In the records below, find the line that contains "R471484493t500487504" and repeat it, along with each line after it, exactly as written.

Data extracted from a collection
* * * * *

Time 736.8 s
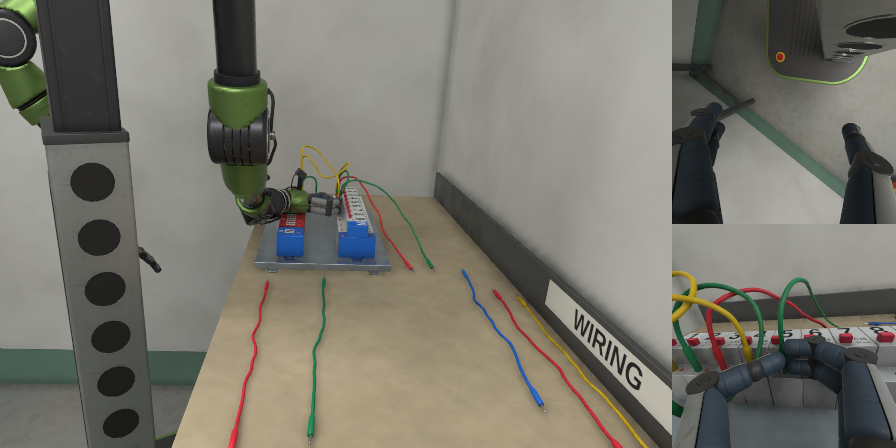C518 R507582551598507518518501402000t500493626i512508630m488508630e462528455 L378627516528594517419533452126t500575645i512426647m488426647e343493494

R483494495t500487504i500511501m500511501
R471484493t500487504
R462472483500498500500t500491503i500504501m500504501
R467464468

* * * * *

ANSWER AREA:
R471484493t500487504
R462472483500498500500t500491503i500504501m500504501
R467464468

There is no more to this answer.